Più passa il tempo, più vedo apatia e incomprensione per la crisi climatica.
Siamo sempre più distratti dall'instabilità geopolitica internazionale, e dai problemi immediati, e come al solito l'"elefante nella stanza" viene dimenticato.
Capisco che il problema è che sembra ancora lontana, ed i suoi effetti essendo graduali e non netti come la caduta di un'asteroide o lo scatenarsi di una guerra non attecchiscono sul piano emotivo; ma è oggettivamente PEGGIO di tutto ciò.
La cosa sconfortante non sono tanto le persone prese dai loro problemi quotidiani che cercano di tirare avanti, ma proprio l'evidente incomprensione del problema da parte della politica e di chi potrebbe agire a riguardo (tra l'altro, l'impoverimento della popolazione generale è causato dall'incapacità del nostro modello economico di distribuire la ricchezza – breve spiegazione per esempio – che alla fine è anche una delle principali cause dell'inazione sul clima, e delle emissioni).

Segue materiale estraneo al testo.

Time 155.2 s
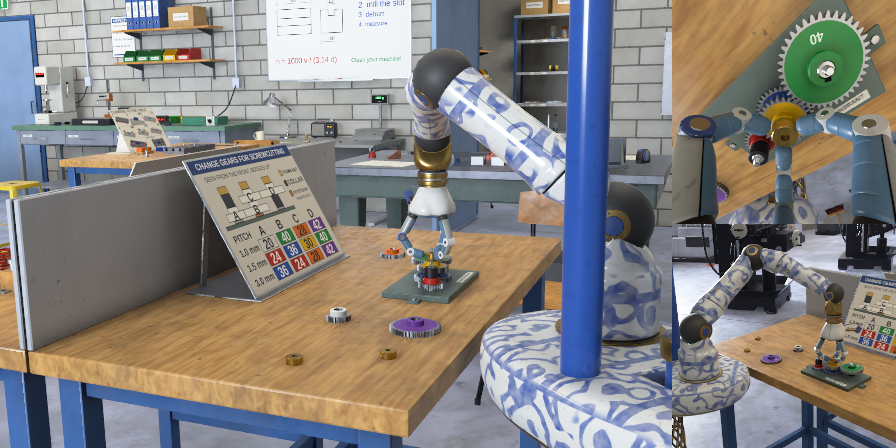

Sembriamo di fatto in balia di una serie di pazzi scatenati che nonostante lettere, conferenze e avvisi ben chiari di scienziati ed esperti, rifiuti di comprendere la gravità della situazione.
Anche le poche speranze di governi "buoni" non fanno altro che deludere le aspettative (tipo Lula in Brasile ); e ora che sembriamo tutti impegnati a farci la guerra e a ri-armarci, grazie alla deriva autoritaria degli USA, il cambiamento climatico continuerà di nuovo a passare in secondo piano, finché non diventerà una bestia indomabile che porterà inevitabilmente al collasso.

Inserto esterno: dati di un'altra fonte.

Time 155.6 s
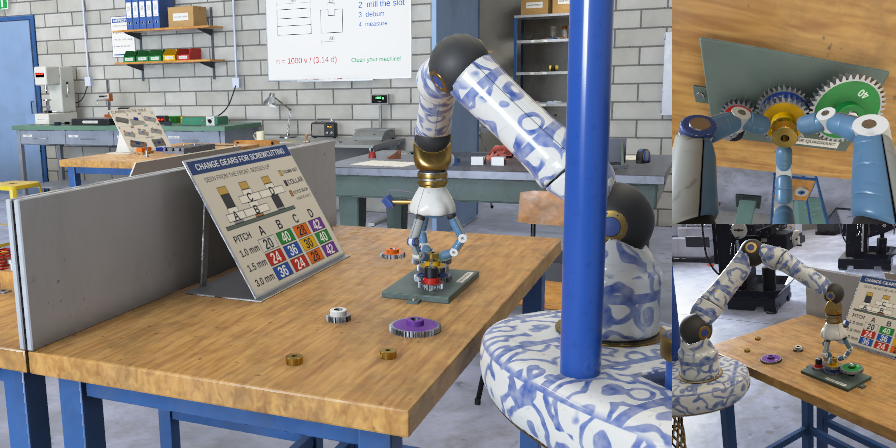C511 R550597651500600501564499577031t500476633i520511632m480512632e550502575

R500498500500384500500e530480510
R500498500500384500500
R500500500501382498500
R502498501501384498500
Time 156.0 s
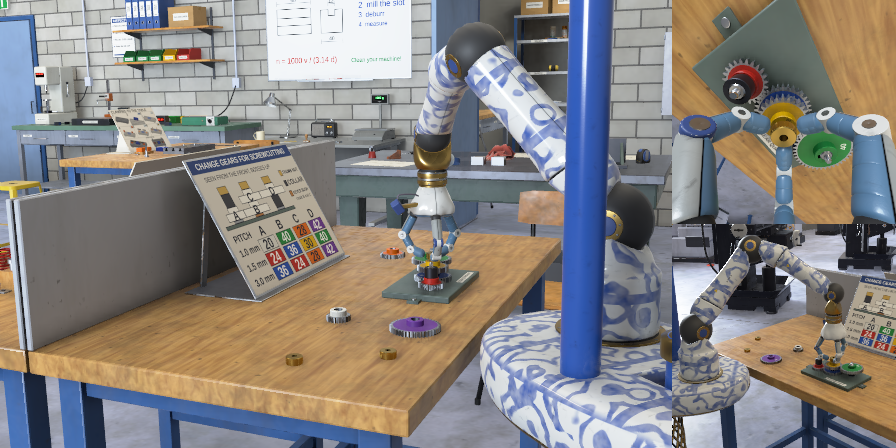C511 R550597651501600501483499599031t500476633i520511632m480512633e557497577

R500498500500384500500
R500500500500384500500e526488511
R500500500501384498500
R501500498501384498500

L'impressione è che tutti i governi siano convinti di avere un tempo illimitato, e che sia sempre possibile tornare indietro ad un certo punto, ma non è così.
Gli ultimi studi sembrano mostrare che la situazione è "peggiore del previsto", come spesso accade, in particolare quelli di James Hansen (fonte 1, post su r/climate), e praticamente siamo condannati, vista l'inazione globale, a superare la soglia dei 2°C, probabilmente entro il 2050 (anziché 1,5 C).
Questo significa: scioglimento dei ghiacciai, Atlantic Meridional Overturning Current (AMOC) che va a farsi fottere; quindi eventi climatici estremi sempre più frequenti, e sostanzialmente agricoltura sempre più difficile, dunque carestie e prezzi del cibo che aumenteranno sempre più, il che porterà inevitabilmente a instabilità interna agli stati e internazionale, quindi più guerre, etc. etc.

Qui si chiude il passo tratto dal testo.